Calcium Ion Implicitly Modulates the Adsorption Ability of Ion-Dependent Type II Antifreeze Proteins on Ice/Water Interface: A Structural Insight

Ion dependent type II antifreeze proteins (AFPs) are unusual design of natural evolution for cold-acclimatization of fishes in Antarctic region. This class of protein requires Ca2+ to perform an unusual biological recognition, binding to specific ice plane. However, the ice-protein complex is yet to be characterized at molecular-scale. Here, using equilibrium simulations, free energy calculation and metadynamics, we have elucidated this unusual ice recognition phenomenon at atomistic level. Origin of ion selectivity has been critically investigated to identify the role of different ions on the dynamics and ice binding ability of the protein. We have demonstrated that within type II protein matrix, the preferred coordination number of Ca2+ is seven involving five protein atoms and two water molecules.
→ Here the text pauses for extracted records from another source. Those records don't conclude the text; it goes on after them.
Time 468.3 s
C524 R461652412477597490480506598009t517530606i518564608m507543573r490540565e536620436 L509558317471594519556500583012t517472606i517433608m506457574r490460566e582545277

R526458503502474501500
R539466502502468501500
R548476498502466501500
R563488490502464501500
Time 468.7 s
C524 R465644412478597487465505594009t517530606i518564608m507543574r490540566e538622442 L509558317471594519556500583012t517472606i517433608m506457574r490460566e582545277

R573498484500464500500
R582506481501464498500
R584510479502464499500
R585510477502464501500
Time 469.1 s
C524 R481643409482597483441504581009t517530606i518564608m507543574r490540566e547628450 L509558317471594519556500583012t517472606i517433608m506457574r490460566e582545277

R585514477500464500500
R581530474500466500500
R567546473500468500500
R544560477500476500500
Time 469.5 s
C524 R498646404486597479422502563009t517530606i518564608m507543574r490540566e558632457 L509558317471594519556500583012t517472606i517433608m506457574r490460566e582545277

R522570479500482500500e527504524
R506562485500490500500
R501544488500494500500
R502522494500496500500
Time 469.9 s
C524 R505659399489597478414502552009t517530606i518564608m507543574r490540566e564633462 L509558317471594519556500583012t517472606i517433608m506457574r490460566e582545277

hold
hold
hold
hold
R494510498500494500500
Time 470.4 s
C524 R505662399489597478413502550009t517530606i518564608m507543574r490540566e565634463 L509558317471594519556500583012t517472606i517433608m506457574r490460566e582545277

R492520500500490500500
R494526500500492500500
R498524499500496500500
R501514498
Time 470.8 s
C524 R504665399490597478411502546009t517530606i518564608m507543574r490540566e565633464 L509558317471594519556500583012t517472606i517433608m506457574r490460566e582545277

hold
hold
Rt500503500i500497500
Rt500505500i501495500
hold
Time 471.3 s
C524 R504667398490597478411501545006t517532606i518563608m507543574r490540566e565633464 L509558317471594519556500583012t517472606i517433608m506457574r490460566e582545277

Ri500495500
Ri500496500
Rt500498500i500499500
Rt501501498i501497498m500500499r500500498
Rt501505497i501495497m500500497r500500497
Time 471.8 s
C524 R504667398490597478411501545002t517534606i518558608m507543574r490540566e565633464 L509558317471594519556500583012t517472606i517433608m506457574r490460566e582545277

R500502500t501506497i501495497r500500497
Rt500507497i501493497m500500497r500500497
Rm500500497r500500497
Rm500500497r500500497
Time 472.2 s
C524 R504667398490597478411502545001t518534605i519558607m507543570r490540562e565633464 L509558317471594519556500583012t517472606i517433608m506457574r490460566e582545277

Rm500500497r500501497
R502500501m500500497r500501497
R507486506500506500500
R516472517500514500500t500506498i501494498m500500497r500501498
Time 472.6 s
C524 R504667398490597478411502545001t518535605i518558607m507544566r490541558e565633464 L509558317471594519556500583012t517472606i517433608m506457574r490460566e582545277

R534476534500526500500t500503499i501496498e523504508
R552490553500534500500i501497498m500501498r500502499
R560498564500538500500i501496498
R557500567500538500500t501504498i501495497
Due to this coordination geometry, the ion binding loop adopts a flat solvent exposed conformation which helps the AFP to efficiently adsorb on prism plane. The ice binding surface (IBS) adsorbs on the ice surface mediated by a layer of ordered water. Structural synergy between the ice/water interface of prism plane and water structure around the IBS makes the adsorption highly favorable. On the other hand, the preferred geometry of the Zn2+ coordination sphere within the AFP matrix is tetrahedral. The numbers of the coordination as well as the coordination bond lengths both are smaller for Zn2+ in comparison to Ca2+. Thus to optimize the coordination sphere for Zn2+ within the protein matrix, a kink is introduced in the ion binding loop, a part of the IBS. Therefore, the IBS and ice surface complementarity is greatly perturbed which leads to less effective adsorption.